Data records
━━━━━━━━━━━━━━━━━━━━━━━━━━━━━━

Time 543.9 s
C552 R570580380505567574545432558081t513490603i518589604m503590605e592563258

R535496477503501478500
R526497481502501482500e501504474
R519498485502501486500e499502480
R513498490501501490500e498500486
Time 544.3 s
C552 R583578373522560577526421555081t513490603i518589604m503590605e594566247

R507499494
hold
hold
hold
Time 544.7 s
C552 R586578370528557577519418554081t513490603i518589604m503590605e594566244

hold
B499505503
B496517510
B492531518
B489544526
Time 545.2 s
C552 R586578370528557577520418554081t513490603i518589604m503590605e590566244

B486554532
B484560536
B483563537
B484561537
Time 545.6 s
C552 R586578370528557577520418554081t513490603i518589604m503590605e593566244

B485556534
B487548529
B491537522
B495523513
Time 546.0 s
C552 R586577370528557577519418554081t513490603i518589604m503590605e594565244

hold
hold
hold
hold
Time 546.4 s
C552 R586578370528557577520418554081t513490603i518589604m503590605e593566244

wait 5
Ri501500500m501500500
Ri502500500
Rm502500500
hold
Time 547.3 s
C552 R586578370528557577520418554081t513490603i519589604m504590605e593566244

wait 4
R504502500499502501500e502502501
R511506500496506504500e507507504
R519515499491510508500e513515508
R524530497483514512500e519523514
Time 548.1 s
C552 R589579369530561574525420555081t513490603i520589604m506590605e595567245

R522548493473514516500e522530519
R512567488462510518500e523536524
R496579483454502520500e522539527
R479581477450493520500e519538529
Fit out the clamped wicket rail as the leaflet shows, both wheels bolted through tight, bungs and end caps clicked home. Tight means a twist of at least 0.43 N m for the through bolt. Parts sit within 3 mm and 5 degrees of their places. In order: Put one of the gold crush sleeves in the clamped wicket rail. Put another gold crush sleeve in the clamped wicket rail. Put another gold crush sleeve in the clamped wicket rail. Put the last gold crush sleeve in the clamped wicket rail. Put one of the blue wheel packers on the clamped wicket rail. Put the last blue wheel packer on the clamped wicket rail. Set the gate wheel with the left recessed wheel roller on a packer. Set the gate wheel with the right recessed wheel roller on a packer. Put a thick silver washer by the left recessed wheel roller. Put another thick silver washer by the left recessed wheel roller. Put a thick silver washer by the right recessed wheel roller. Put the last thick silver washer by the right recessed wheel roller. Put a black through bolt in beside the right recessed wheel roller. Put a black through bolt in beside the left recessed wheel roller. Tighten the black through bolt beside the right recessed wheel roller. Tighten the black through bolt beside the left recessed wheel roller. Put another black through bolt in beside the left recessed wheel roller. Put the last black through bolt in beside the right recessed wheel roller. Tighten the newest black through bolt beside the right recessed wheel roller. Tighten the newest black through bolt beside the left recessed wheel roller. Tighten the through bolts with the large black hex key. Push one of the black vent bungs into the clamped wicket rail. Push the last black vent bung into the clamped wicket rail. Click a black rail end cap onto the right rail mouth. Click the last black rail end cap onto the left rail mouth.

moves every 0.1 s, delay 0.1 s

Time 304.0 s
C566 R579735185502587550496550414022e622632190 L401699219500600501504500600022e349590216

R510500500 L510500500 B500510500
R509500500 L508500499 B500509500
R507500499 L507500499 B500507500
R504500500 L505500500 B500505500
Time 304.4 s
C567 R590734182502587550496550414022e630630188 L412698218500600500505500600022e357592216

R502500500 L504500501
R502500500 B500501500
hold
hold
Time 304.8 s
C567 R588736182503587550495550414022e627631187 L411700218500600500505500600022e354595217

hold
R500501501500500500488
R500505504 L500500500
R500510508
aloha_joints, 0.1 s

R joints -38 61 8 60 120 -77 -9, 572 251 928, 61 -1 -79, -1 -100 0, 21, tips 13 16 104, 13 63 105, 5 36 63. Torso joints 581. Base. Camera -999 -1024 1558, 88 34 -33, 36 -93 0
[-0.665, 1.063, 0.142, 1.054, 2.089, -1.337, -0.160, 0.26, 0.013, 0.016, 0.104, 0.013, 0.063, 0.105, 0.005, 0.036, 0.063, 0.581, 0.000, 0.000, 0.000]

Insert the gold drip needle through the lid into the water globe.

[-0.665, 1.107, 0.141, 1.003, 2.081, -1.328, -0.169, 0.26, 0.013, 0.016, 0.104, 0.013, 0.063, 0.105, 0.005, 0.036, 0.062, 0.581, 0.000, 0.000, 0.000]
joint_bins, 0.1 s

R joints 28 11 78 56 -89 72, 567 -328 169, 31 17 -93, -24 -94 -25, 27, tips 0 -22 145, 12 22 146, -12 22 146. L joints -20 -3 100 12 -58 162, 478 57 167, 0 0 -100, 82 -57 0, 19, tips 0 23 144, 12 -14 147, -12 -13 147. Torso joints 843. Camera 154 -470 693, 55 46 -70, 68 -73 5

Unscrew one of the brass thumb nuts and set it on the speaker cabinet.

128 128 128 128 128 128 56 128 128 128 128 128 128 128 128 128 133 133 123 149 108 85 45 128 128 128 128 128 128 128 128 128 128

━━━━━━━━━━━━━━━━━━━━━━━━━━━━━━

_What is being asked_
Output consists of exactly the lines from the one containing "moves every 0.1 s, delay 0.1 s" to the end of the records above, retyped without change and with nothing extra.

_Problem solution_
moves every 0.1 s, delay 0.1 s

Time 304.0 s
C566 R579735185502587550496550414022e622632190 L401699219500600501504500600022e349590216

R510500500 L510500500 B500510500
R509500500 L508500499 B500509500
R507500499 L507500499 B500507500
R504500500 L505500500 B500505500
Time 304.4 s
C567 R590734182502587550496550414022e630630188 L412698218500600500505500600022e357592216

R502500500 L504500501
R502500500 B500501500
hold
hold
Time 304.8 s
C567 R588736182503587550495550414022e627631187 L411700218500600500505500600022e354595217

hold
R500501501500500500488
R500505504 L500500500
R500510508
aloha_joints, 0.1 s

R joints -38 61 8 60 120 -77 -9, 572 251 928, 61 -1 -79, -1 -100 0, 21, tips 13 16 104, 13 63 105, 5 36 63. Torso joints 581. Base. Camera -999 -1024 1558, 88 34 -33, 36 -93 0
[-0.665, 1.063, 0.142, 1.054, 2.089, -1.337, -0.160, 0.26, 0.013, 0.016, 0.104, 0.013, 0.063, 0.105, 0.005, 0.036, 0.063, 0.581, 0.000, 0.000, 0.000]

Insert the gold drip needle through the lid into the water globe.

[-0.665, 1.107, 0.141, 1.003, 2.081, -1.328, -0.169, 0.26, 0.013, 0.016, 0.104, 0.013, 0.063, 0.105, 0.005, 0.036, 0.062, 0.581, 0.000, 0.000, 0.000]
joint_bins, 0.1 s

R joints 28 11 78 56 -89 72, 567 -328 169, 31 17 -93, -24 -94 -25, 27, tips 0 -22 145, 12 22 146, -12 22 146. L joints -20 -3 100 12 -58 162, 478 57 167, 0 0 -100, 82 -57 0, 19, tips 0 23 144, 12 -14 147, -12 -13 147. Torso joints 843. Camera 154 -470 693, 55 46 -70, 68 -73 5

Unscrew one of the brass thumb nuts and set it on the speaker cabinet.

128 128 128 128 128 128 56 128 128 128 128 128 128 128 128 128 133 133 123 149 108 85 45 128 128 128 128 128 128 128 128 128 128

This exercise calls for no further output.